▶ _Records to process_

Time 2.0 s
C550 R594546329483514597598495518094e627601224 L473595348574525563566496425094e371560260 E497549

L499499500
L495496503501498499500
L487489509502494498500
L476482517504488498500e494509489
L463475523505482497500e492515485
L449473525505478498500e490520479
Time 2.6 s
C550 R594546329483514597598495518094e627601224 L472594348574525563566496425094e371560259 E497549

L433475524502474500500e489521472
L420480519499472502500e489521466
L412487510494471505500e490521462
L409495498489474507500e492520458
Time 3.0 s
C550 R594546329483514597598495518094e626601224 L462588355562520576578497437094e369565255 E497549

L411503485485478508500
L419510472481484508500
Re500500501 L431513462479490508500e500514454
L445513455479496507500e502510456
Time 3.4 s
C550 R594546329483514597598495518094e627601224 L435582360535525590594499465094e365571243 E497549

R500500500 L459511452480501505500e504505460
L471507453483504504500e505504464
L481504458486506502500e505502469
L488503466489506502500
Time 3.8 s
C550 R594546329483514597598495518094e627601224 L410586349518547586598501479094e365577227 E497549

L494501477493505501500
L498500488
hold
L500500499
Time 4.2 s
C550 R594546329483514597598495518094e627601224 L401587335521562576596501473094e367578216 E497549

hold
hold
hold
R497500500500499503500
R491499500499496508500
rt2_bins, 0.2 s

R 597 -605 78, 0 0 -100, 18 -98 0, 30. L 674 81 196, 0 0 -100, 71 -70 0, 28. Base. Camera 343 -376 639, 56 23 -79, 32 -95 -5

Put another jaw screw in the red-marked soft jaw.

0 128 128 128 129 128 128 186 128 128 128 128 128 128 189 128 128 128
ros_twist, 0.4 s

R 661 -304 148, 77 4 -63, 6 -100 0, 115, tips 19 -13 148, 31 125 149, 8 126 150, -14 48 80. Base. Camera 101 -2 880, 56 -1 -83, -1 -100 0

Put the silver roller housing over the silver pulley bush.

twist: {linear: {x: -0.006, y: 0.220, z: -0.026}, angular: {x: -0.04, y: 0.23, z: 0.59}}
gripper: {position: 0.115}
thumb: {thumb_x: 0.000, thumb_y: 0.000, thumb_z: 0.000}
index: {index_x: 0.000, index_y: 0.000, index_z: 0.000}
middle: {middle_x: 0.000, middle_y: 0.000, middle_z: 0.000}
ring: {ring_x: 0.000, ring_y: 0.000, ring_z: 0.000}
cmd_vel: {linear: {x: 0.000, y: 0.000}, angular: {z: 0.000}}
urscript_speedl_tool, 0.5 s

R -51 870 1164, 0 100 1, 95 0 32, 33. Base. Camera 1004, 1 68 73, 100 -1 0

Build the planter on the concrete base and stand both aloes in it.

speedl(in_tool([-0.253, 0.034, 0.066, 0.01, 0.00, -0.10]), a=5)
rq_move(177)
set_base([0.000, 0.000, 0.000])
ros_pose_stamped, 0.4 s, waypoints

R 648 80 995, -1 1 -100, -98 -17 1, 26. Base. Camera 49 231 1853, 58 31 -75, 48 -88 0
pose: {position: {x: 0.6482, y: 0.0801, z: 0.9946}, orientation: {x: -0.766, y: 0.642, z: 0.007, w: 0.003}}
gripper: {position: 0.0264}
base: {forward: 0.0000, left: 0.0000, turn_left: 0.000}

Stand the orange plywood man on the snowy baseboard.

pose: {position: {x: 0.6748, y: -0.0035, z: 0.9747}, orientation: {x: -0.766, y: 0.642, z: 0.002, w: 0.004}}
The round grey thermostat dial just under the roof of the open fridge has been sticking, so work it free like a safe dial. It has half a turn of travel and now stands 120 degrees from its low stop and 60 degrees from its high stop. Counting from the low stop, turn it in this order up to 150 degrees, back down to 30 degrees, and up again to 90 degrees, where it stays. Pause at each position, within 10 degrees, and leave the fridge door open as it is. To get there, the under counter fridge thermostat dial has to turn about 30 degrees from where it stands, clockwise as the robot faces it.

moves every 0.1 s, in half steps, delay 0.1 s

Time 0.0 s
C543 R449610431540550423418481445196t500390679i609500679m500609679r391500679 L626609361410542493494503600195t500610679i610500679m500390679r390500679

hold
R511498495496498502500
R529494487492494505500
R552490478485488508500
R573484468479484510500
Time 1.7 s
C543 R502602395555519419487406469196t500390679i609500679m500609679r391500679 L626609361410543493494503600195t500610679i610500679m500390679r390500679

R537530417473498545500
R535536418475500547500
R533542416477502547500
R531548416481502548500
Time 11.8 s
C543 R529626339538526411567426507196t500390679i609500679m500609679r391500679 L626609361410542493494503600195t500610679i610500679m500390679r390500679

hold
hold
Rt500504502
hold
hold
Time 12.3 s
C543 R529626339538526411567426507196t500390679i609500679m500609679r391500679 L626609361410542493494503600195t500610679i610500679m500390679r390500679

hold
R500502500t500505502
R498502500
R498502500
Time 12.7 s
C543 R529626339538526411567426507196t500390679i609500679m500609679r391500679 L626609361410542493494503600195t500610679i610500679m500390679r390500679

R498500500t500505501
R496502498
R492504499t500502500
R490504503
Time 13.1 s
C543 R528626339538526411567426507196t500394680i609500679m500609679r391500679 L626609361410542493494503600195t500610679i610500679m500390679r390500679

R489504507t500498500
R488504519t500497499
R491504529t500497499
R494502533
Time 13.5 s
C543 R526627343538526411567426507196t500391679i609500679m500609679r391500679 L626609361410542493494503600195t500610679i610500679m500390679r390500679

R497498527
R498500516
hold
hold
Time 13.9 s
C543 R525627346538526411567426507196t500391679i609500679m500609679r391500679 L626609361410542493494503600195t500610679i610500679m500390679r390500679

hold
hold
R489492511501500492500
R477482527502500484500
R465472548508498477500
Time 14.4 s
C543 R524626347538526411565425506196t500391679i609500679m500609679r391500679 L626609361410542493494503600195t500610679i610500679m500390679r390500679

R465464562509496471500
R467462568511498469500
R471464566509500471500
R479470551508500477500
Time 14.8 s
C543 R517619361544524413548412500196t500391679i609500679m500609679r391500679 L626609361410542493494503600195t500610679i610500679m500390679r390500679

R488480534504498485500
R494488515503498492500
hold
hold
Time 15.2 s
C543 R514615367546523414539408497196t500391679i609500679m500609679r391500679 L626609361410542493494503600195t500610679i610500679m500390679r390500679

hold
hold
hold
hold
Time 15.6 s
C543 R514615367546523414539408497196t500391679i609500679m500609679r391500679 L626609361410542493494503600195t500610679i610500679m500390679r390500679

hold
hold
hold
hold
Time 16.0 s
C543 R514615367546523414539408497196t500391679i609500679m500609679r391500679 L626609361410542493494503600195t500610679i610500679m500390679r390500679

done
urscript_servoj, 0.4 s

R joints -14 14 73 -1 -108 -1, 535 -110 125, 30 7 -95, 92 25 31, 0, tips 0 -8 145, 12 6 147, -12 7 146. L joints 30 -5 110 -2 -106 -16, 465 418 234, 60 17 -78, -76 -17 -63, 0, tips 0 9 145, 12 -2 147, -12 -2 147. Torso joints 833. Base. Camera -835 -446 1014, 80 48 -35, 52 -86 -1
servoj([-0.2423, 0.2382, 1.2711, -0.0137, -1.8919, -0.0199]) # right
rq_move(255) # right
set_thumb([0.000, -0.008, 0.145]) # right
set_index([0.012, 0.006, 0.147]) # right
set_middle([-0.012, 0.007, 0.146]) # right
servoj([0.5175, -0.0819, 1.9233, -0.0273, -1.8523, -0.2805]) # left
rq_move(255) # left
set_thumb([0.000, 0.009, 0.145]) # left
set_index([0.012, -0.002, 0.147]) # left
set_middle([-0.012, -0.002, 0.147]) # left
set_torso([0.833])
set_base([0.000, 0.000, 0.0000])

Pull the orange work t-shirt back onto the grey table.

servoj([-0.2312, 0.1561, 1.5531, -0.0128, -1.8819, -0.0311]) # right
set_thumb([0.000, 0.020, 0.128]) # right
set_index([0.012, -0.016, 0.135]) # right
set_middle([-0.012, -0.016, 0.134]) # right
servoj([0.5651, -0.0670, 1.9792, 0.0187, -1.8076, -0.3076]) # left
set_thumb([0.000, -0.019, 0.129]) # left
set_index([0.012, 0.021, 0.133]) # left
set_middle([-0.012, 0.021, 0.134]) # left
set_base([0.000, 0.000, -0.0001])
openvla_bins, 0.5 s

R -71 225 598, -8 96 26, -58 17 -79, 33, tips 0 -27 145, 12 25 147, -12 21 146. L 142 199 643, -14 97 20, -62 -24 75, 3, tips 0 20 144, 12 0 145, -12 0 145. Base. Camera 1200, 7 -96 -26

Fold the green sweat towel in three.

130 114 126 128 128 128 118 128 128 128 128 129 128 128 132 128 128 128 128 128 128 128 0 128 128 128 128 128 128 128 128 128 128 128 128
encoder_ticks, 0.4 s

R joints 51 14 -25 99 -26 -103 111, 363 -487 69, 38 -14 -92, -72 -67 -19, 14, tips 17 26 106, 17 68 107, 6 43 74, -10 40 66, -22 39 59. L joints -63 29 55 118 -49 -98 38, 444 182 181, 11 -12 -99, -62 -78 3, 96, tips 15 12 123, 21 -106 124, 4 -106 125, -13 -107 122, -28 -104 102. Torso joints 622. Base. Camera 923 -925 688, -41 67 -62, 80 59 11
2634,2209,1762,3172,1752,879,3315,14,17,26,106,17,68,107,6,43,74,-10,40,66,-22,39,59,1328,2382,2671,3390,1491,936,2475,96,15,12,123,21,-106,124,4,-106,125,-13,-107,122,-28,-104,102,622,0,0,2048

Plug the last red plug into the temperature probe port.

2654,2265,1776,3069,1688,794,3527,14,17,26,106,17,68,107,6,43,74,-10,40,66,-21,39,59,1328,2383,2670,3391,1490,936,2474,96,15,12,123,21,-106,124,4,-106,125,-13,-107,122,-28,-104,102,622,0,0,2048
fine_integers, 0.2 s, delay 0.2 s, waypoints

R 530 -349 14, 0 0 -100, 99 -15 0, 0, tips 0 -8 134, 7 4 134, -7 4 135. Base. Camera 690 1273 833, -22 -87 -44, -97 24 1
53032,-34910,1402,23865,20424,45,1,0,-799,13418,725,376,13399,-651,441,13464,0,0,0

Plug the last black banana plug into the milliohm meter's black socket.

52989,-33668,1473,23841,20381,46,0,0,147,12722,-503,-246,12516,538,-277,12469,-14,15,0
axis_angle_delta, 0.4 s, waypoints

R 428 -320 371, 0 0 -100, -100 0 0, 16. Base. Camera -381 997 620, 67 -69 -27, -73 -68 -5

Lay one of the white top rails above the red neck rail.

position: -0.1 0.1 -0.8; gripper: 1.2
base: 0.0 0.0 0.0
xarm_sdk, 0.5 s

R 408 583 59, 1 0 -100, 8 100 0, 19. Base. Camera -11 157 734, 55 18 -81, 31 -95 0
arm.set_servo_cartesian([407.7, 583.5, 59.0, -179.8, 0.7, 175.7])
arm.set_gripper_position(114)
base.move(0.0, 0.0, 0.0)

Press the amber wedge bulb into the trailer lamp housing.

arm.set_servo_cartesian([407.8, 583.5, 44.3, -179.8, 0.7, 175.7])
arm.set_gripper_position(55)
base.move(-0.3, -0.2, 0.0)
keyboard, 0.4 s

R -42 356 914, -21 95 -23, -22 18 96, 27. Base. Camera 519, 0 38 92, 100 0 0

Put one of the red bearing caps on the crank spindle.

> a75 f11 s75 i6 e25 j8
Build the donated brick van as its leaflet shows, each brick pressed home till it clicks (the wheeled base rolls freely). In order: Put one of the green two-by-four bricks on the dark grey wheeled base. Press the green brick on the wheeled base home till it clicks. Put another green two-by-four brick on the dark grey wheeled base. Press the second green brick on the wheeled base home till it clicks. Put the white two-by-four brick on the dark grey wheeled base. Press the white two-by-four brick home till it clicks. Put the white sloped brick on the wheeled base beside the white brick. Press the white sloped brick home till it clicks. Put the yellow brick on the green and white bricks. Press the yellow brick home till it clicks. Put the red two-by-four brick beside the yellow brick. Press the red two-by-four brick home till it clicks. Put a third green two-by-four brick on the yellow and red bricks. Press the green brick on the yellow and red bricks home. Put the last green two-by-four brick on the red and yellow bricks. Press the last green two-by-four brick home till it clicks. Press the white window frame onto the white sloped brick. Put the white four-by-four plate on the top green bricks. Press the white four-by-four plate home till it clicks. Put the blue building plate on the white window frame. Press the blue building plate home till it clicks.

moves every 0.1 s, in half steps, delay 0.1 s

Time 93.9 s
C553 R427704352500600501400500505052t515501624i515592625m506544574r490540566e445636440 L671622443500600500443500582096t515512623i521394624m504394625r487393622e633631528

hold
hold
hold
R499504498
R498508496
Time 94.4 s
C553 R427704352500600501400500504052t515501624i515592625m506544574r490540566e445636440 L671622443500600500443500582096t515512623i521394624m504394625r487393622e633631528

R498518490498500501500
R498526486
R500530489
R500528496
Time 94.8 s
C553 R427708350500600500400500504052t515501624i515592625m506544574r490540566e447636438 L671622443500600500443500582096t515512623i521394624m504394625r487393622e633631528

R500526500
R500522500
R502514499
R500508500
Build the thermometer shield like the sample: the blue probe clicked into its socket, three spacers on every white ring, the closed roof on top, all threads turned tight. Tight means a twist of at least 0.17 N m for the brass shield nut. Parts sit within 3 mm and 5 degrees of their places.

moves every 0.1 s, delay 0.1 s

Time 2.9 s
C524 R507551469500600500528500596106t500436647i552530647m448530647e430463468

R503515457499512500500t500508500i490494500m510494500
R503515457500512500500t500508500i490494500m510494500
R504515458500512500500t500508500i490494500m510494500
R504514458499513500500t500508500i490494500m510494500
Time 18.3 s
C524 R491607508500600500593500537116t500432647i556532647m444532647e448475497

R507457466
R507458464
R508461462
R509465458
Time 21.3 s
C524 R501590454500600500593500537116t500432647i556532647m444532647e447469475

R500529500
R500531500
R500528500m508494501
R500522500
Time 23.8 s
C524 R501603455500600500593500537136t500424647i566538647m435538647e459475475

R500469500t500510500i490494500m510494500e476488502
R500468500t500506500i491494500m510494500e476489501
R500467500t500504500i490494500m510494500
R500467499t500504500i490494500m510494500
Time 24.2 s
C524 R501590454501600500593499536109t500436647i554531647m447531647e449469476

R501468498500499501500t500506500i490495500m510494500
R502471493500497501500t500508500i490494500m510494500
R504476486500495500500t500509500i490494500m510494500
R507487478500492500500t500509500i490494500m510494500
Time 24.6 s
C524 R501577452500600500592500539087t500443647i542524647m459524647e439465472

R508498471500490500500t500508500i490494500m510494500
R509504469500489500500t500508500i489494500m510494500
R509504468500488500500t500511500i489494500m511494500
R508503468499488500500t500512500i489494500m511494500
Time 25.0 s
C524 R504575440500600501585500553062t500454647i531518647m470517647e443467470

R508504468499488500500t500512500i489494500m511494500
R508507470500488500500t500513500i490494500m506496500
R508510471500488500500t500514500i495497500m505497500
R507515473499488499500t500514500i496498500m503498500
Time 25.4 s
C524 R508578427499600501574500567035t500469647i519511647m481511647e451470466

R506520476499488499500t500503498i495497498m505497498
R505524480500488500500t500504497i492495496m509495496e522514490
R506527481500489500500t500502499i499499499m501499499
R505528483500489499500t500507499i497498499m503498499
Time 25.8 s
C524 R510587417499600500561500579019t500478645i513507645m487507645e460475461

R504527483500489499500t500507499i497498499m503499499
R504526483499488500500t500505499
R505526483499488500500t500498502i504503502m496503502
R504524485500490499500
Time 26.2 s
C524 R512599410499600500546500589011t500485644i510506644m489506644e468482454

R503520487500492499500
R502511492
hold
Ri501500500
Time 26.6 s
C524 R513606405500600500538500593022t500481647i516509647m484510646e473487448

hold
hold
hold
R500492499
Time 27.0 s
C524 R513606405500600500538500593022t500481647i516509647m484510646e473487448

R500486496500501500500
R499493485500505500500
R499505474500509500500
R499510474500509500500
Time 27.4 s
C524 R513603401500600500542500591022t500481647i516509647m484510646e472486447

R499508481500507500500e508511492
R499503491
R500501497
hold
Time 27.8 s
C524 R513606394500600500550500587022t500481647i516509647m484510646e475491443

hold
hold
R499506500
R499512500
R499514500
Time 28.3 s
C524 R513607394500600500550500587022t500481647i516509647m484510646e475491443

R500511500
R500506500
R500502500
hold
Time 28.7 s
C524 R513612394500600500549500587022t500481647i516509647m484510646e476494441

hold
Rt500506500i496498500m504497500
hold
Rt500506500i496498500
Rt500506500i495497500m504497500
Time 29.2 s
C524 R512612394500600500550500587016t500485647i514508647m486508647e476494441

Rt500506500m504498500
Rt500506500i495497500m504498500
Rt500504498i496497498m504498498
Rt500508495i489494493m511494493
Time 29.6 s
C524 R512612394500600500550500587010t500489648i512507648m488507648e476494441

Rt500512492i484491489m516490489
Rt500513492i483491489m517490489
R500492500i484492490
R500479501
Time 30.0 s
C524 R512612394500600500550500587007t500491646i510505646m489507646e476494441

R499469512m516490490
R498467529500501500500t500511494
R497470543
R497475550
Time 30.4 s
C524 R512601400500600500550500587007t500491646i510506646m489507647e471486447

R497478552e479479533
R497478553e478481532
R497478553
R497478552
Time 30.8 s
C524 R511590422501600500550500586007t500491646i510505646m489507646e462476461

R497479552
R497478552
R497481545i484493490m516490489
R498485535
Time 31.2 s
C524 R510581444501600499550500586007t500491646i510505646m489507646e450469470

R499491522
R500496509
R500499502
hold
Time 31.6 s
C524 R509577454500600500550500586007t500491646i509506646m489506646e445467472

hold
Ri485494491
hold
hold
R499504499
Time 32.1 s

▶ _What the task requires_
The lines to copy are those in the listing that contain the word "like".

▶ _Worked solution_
The round grey thermostat dial just under the roof of the open fridge has been sticking, so work it free like a safe dial. It has half a turn of travel and now stands 120 degrees from its low stop and 60 degrees from its high stop. Counting from the low stop, turn it in this order up to 150 degrees, back down to 30 degrees, and up again to 90 degrees, where it stays. Pause at each position, within 10 degrees, and leave the fridge door open as it is. To get there, the under counter fridge thermostat dial has to turn about 30 degrees from where it stands, clockwise as the robot faces it.
Build the thermometer shield like the sample: the blue probe clicked into its socket, three spacers on every white ring, the closed roof on top, all threads turned tight. Tight means a twist of at least 0.17 N m for the brass shield nut. Parts sit within 3 mm and 5 degrees of their places.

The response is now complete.